Par bien des aspects, le débat politique actuel rappelle furieusement les années trente, et pas seulement par la gravité de la crise économique que nous vivons ou par la montée en puissance, dans toute l’Europe de partis nationalistes – on dit aujourd’hui nationaux-populistes – comparables aux partis fascistes de l’entre-deux-guerres.

Pour  les communistes eux-mêmes, les discussions que nous avons rappellent les débats stratégiques des années trente, entre tactique « classe contre classe » et « front populaire ».

Entre 1928 et 1934, la ligne politique fixée par l’Internationale communiste et appliquée par le Parti communiste est la ligne « classe contre classe ». Qualifiée de « social-fascisme », la social-démocratie est vue par l’Internationale comme une aile gauche du capitalisme qui trompe les classes populaires, nourrit des illusions réformistes pour mieux préserver le système capitaliste et servir les intérêts de l’impérialisme.
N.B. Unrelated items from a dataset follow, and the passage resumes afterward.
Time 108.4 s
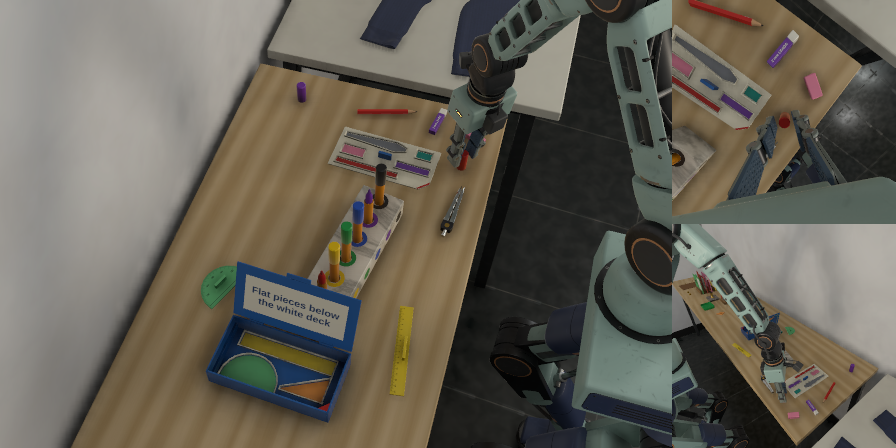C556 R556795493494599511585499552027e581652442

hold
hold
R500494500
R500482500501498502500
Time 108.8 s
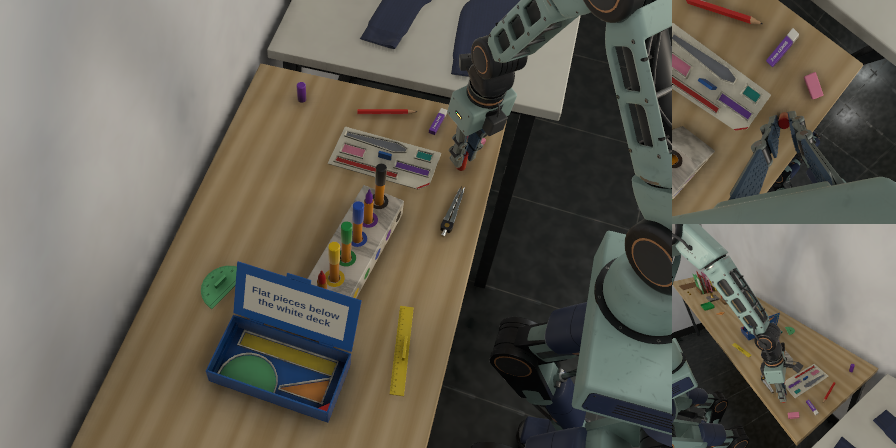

Les communistes doivent se démarquer du « social-fascisme » sous peine de perdre toute crédibilité auprès des travailleurs. Aucun accord électoral n’est possible avec le social-fascisme et le maintien des candidats communistes au second tour est systématique, même s’il permet la victoire d’un candidat réactionnaire face à un candidat socialiste.

Après l’arrivée au pouvoir des nazis en janvier 1933 et l’écrasement du KPD, sous l’influence de Dimitrov, accusé par les nazis de l’incendie du Reichstag et qui se défend brillamment lors de son procès, mais aussi suite aux événements parisiens du 6 février 1934, analysés par la gauche comme une tentative de coup de force fasciste, l’Internationale communiste abandonne la stratégie « classe contre classe » et adopte la stratégie de « front populaire ». On passe du « front unique ouvrier » à la base au « front populaire » entre le Parti communiste, la social-démocratie et les éléments avancés de la bourgeoisie (le parti radical) pour défendre la République dans la lignée de l’engagement dreyfusiste de Jean Jaurès. Cette stratégie a permis de rassembler et de mobiliser le « peuple de gauche », a débouché sur de vastes conquêtes sociales et a démultiplié l’audience du Parti communiste, qui a su apparaître comme le parti le plus rassembleur, le plus dynamique et le plus combatif du front populaire.  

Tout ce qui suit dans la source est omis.